Wei Chen menatap Lan Xue, matanya melebar penuh keterkejutan. Untuk pertama kalinya, ia melihat sisi lain dari Lan Xue—sisi yang penuh luka, tapi juga penuh harapan. "Lan Xue… terima kasih," katanya, suaranya penuh kehangatan. "Aku… aku akan berusaha menjaga hati murniku, seperti yang ibuku inginkan."

Lan Xue tersenyum tipis, senyum yang sangat kecil tapi penuh makna. "Jangan biarkan dunia ini menghancurkanmu, Wei Chen," katanya, lalu berdiri dan melangkah pergi, meninggalkan hawa dingin di udara. Wei Chen menatap punggungnya, hatinya dipenuhi tekad baru.

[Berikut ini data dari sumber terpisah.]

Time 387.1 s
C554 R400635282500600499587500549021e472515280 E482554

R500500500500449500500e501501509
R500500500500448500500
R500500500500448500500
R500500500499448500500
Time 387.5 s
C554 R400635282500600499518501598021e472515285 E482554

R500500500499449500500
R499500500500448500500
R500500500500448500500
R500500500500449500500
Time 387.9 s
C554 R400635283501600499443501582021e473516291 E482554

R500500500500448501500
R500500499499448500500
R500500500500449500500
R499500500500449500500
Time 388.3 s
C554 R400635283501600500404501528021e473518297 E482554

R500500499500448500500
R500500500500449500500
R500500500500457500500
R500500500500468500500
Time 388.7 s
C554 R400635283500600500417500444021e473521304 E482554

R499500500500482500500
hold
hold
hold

Sore itu, setelah turnamen selesai, Wei Chen dan kakak-kakaknya berkumpul di penginapan untuk merencanakan perjalanan ke Hutan Roh Kuno. Li Qing membentangkan peta tua di atas meja, jarinya menunjuk ke arah timur Benua Langit Tak Bertepi. "Hutan Roh Kuno ada di sini," katanya, suaranya tegas. "Menurut gulungan dari Lembah Kematian, Batu Penyegel Suci pertama disembunyikan di dalam hutan itu, dijaga oleh roh-roh kuno dan binatang iblis yang sangat kuat."

Zhao Yan mengangguk, tombak emasnya bersandar di dinding. "Kita harus berangkat besok pagi," katanya, suaranya penuh semangat. "Semakin cepat kita menemukan batu itu, semakin cepat kita bisa menyegel celah-celah Dunia Iblis."

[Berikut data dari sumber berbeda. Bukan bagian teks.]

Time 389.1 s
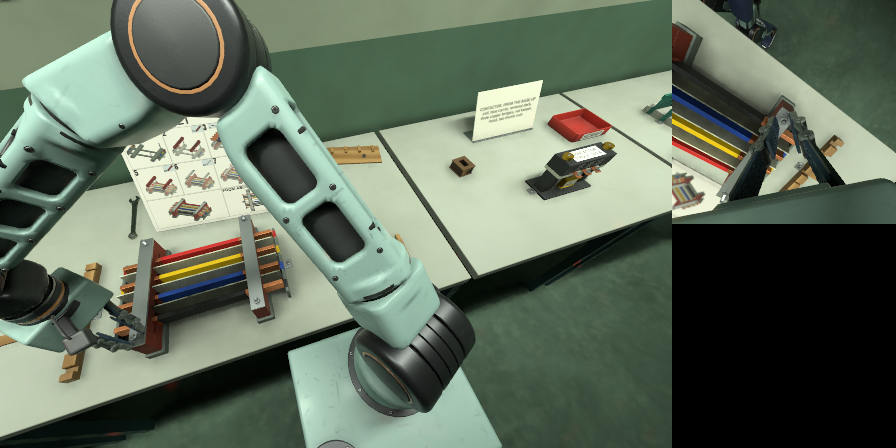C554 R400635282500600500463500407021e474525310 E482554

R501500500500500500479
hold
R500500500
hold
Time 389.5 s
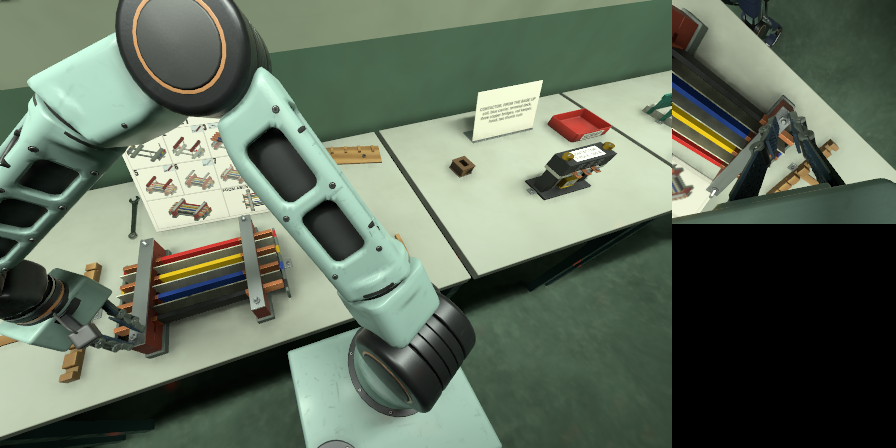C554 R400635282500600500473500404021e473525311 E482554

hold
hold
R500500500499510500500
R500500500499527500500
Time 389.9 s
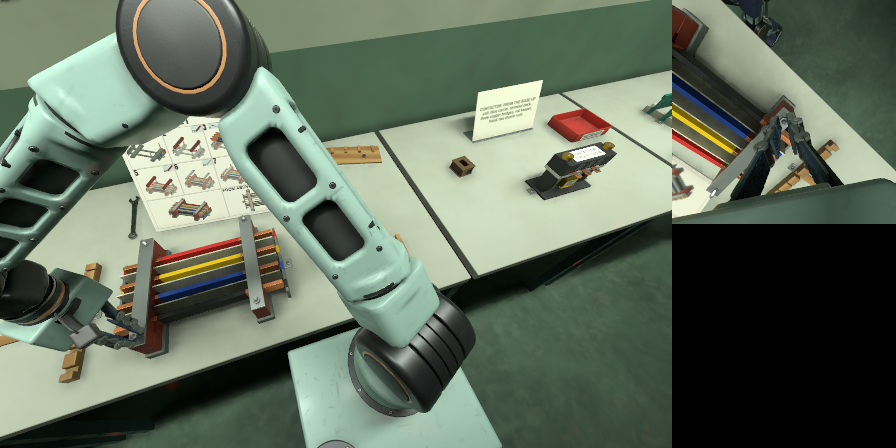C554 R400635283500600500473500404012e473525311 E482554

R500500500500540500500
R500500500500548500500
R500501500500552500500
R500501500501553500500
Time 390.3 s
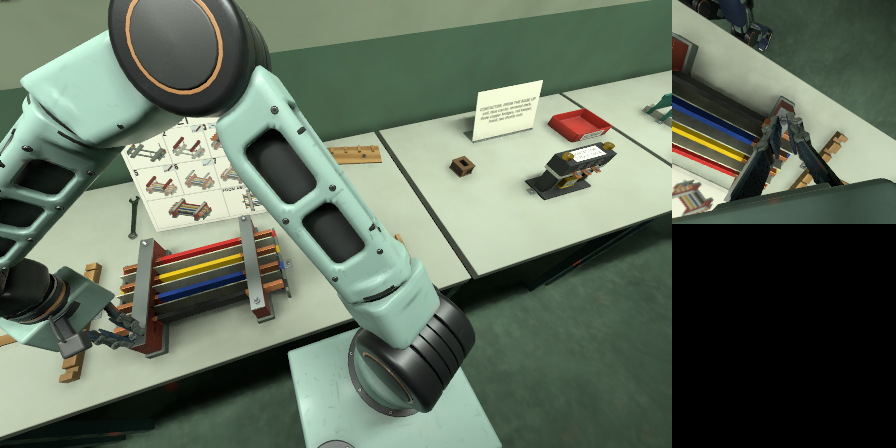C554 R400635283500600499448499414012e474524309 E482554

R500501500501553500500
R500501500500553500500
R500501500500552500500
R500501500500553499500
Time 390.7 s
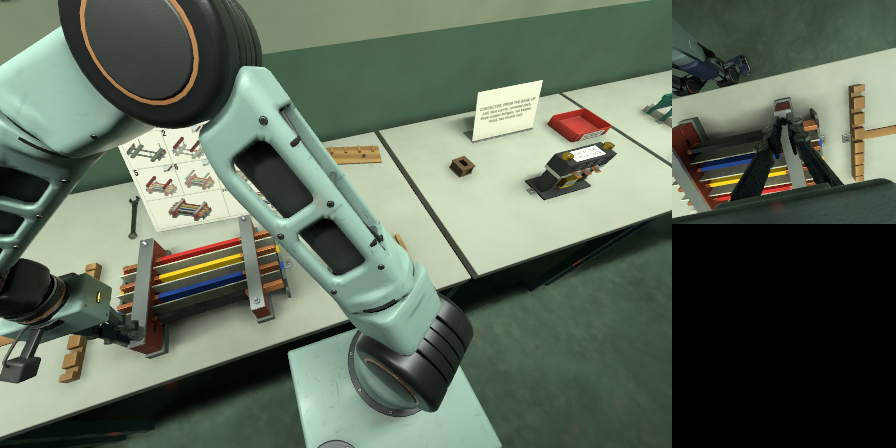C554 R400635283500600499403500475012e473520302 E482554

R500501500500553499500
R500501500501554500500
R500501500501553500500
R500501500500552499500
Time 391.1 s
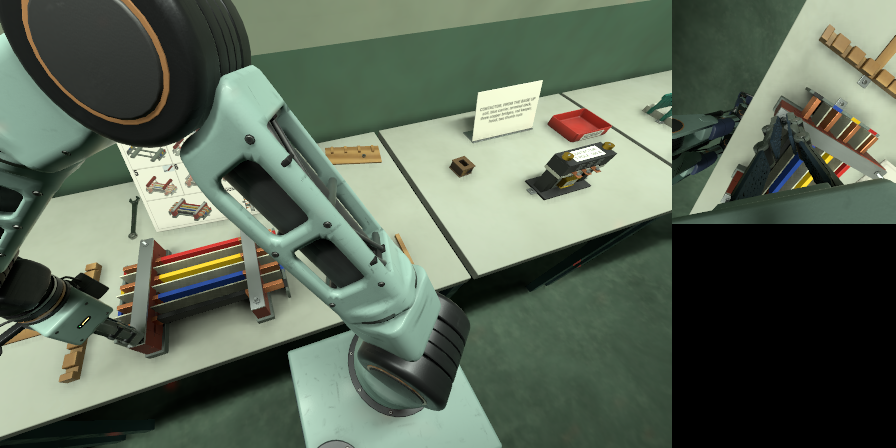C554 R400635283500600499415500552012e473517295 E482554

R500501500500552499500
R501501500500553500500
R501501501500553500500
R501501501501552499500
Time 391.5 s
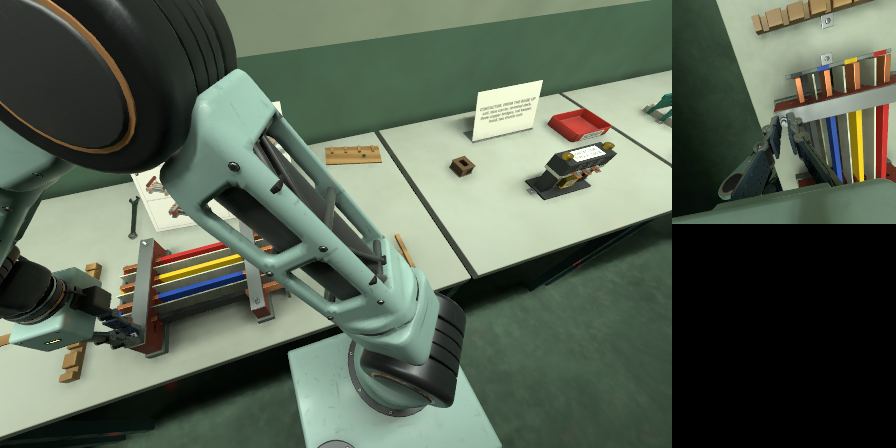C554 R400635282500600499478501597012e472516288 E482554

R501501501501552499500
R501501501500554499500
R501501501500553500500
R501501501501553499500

Su Ling menatap Wei Chen, matanya penuh kekhawatiran. "Chenchen, kau siap untuk ini?" tanyanya, suaranya lembut. "Hutan Roh Kuno… itu tempat yang sangat berbahaya."

Wei Chen mengangguk, tangannya mencengkeram pedang kayu. "Aku siap, Kakak Ketujuh," jawabnya, suaranya penuh tekad. "Aku harus melakukan ini… demi ibu dan ayahku, demi kalian, dan demi dunia ini."

Malam itu, saat Wei Chen bersiap untuk tidur, ia mendengar suara langkah kaki di luar penginapan. Ia melangkah ke jendela, dan matanya melebar saat melihat sekelompok kultivator berjubah merah darah—anggota Sekte Naga Darah—berkumpul di kejauhan, matanya penuh rencana jahat. Wei Chen bisa merasakan aura mereka, dan hatinya bergetar penuh kewaspadaan.

Di markas Sekte Naga Darah, Mo Tian dan Saudara Gu menatap cermin kuno, senyum licik menghiasi wajah mereka. "Bocah itu akan pergi ke Hutan Roh Kuno," kata Saudara Gu, suaranya penuh rencana jahat. "Kita akan kirim pasukan untuk menghadangnya di sana… dan kita akan pastikan dia tidak pernah kembali."

Mo Tian mengangguk, matanya menyala penuh kebencian. "Aku akan menghancurkan hati murni bocah itu," gumamnya, suaranya penuh dendam. "Dan Relik Darah Abadi akan menjadi milikku."

Di bawah langit berbintang yang mulai tertutup awan gelap, Wei Chen menatap ke kejauhan, tangannya mengepal erat. Hutan Roh Kuno menanti, dan ia tahu—perjalanan ini akan menjadi salah satu yang paling berbahaya dalam hidupnya. Tapi demi ibu dan ayahnya, demi kakak-kakaknya, dan demi hati murninya yang masih berjuang untuk bertahan, ia tidak akan mundur.